Dead Things

I practically tap-danced through Walmart. Singing and dancing looking at everything for particularly nothing. God had flooded me, my heart, my body and mind and it was uncontainable.

Saturday I spent cleaning up and removing things that no longer belonged to me. I grabbed clothes, shoes and stuffed animals and this one frog pillow that was given to me in high school sort of jumped to the forefront of my mind. I was already buzzing in the Spirit and once again God said,

“My Love, let the dead things die. Let them go.”

This qualified.

God first spoke these words to me a few weeks ago when I’d gotten a box down from the attic. Things I’d kept from before I was married and I pulled out a Barbie. To be clear this was not just any Barbie, but a 1973 Skipper doll. Her hair was red, her legs didn’t bend and she was in sad shape. Hair missing, cut with kid scissors and just feeling fried I’d begun to gently comb out her hair in an effort to make her look decent and it was as futile an effort as ever. I was looking at her with disappointment and the Lord said,

“Is this what you want to take into your future? You want to carry dead things with you?” There was a silent “no” in my heart as my children played noisily down the hall and He said,

“My love, let the dead things die.” And Skipper grew wings and flew into the wastebasket.

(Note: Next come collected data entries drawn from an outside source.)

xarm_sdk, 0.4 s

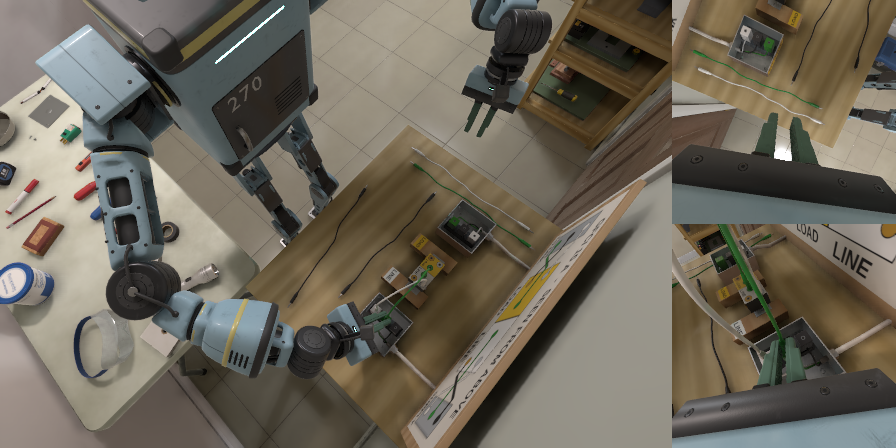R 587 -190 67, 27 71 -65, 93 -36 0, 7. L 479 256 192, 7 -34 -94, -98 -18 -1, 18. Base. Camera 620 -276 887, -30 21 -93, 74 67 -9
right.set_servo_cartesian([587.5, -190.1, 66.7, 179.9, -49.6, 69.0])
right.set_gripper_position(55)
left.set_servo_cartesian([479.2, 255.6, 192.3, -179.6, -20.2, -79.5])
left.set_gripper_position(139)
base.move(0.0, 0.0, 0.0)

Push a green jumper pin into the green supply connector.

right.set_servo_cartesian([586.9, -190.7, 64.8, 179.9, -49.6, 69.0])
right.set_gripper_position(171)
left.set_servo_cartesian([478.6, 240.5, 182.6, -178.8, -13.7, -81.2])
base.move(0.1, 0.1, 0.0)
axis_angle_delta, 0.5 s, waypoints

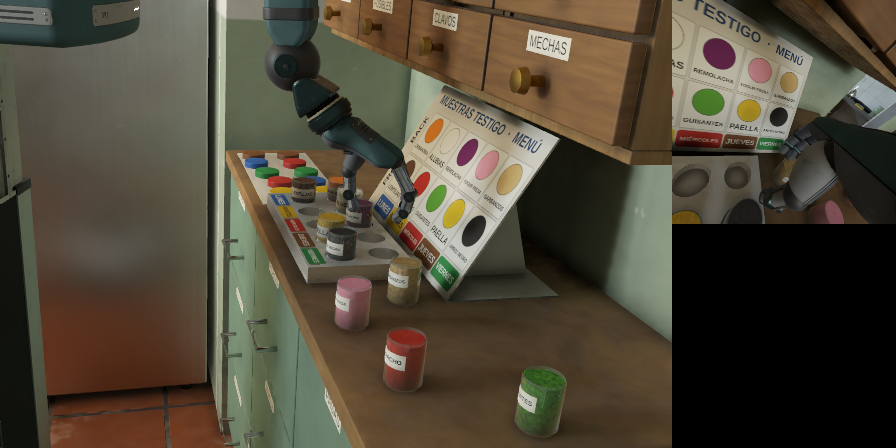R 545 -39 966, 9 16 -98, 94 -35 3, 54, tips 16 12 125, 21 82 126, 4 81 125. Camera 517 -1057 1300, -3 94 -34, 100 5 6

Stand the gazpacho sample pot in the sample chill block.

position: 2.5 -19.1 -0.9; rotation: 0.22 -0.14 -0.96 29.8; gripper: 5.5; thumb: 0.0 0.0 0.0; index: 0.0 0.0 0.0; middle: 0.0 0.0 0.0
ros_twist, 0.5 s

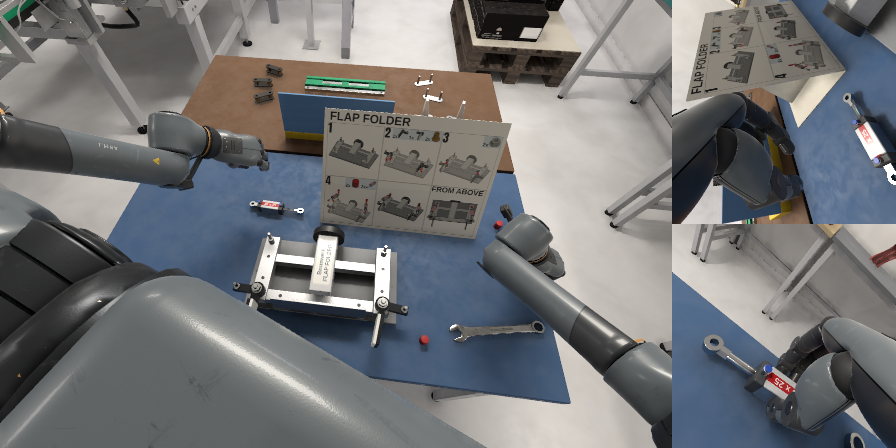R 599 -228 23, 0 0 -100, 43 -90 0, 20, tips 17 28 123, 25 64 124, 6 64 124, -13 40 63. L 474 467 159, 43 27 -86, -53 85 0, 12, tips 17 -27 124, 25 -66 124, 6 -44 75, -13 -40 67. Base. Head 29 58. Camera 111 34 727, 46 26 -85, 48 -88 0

He said it in response to the broken Scentsy warmer that had survived a purposed swiping across the room over 2 years ago, and yet blossomed like an unnatural ceramic flower at the hands (err, feet) of my daughter recently. Let the dead things die.

The “just in case” inside me started to rebuttal and God reminded me that I was His daughter and if this new one broke, he would provide the funds for a new one. So I tossed it, albeit with a little reluctance.

I have come to this place recently of a divine UNATTACHMENT to things. When I want something that I don’t need or is too expensive (I shop clearance racks and thrift stores…expensive to me is not rock bottom) I hear (Isaiah 55:2) “why do you labor and spin for that which is not food?” Letting go has become one of the easiest things to do. Knowing God is my keeper and that He supplies my needs helps me to let go and be satisfied with less, and to give more. Because I’m not worried about it.

So with a skip in my step I willingly took a load to the thrift store…the frog pillow included because that friendship died before I was even married and I haven’t had another like it since. My heart to near bursting I willingly laid these possessions on the altar and sacrificed them so they were no longer a part of my identity…an opening God could step in and fill and assume more of my personhood.  While in that thrift store, God sent me on another adventure that included some misplaced gift cards in a donated box. Letting the dead things die brought me on a journey of redeeming qualities…Touching the lives of quite a few others.

I realize being pregnant with a promise also includes nesting; preparing for the manifestation of said promise. Just like a pregnant woman nests and prepares instinctively before the birth of their child, we also nest spiritually. I think this qualifies.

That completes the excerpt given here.